Le système de caste s’avère ancré presque inconsciemment dans la mentalité indienne. Comme si rien ne pouvait faire douter les habitants de ce pays de la légitimité et de la cohérence de cette organisation de la société. La notion de liberté individuelle est pour ainsi dire inconnue. On s’en tient au Dharma, c’est-à-dire à son devoir, au rôle que l’on doit jouer dans la société. Nouveau choc des cultures avec une cérémonie funéraire où n’apparaît aucune trace de tristesse. On découvrira également des conseils de villages qui devraient comporter dans leurs rangs une femme et un intouchable, quotas pas forcément respectés.

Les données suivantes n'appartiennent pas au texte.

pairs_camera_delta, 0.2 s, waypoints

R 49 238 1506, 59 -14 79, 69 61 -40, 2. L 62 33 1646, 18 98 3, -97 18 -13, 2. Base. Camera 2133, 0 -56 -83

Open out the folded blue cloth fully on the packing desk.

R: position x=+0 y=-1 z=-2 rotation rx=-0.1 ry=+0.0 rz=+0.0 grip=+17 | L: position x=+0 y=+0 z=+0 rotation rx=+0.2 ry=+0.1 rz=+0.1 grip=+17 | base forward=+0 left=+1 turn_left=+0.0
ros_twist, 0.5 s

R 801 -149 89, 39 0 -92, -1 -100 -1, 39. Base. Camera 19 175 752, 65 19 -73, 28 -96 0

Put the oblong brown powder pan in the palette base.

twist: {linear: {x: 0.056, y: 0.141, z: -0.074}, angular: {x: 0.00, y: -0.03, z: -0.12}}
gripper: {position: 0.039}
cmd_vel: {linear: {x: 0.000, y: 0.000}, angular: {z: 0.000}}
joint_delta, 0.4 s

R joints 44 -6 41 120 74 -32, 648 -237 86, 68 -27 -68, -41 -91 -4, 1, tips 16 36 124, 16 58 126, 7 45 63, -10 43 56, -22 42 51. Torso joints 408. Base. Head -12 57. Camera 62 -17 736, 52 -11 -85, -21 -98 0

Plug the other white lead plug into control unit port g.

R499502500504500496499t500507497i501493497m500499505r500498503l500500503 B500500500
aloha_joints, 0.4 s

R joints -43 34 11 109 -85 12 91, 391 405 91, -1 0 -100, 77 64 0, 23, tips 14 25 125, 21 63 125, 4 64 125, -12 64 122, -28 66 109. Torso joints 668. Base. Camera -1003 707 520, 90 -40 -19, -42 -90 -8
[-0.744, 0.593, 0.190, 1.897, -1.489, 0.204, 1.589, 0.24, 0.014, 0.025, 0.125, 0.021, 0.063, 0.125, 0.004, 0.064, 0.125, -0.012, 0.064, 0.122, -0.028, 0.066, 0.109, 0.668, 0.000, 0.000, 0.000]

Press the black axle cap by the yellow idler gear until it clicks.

Episode 6 : Les Etrangers en Inde : 

Dans cette partie, Louis Malle et son équipe nous font découvrir des tribus aborigènes comme les Bondos, qui refusent la vaccination et d’envoyer leurs enfants à l’école. Et qui ne considèrent nullement la vache comme un animal sacré. Louis Malle nous parle de visages tristes. On a volé leurs terres aux représentants de ce peuple appelé à disparaître, en 1968 ; qu’en est-il aujourd’hui ? On fait également connaissance avec les Todas, peuple qui n’a jamais fait la guerre, ne sait pas ce qu’est une arme. Le reboisement les condamne à avoir un territoire de plus en plus limité. Et à renoncer à leur mode de vie traditionnel. 

Episode 7 : Bombay 

Cet ultime chapitre nous fait découvrir Bombay, ville portuaire et capitale économique. Ville de contraste, avec ses habitations parfois impersonnelles et ses bidonvilles. Louis Malle affirme lors de cette partie que même au bout de quatre mois, on ne peut se faire à l’extrême misère qui règne en Inde. Dans les usines, on ne trouve aucun syndicat : le système des castes semble avoir rendu tout un peuple résigné et habitué aux inégalités sociales. 

« En Inde, nous aurons fait la découverte émerveillée d’une autre façon d’être, une autre façon de vivre et de voir les choses » : ainsi parle le réalisateur à l’issue de son document.  

L’Inde fantôme : réflexions sur un voyage constitue un document fleuve exceptionnel, qu’il s’avèrera certainement nécessaire de visionner plusieurs fois pour en apprécier toute la portée et la richesse. Certaines parties marqueront ou fascineront plus que d’autres. Mais toutes sont passionnantes, suscitent la curiosité, la réflexion. Et sont un fabuleux témoignage sur un pays, sa culture d’une profonde complexité et qui garde malgré tout l’intégralité de son mystère et de son pouvoir de fascination.

L’Inde fantôme, réflexions sur un voyage sortira en salle le 8 février, sous l’impulsion du distributeur Malavida grâce à des images numérisées par Gaumont. Il s’agit d’une œuvre unique que l’on ne peut que conseiller à tous les publics, mêlant à des images d’une grande beauté plastique des éléments historiques, culturels, religieux, ethnographiques, politiques, sociaux et écologiques.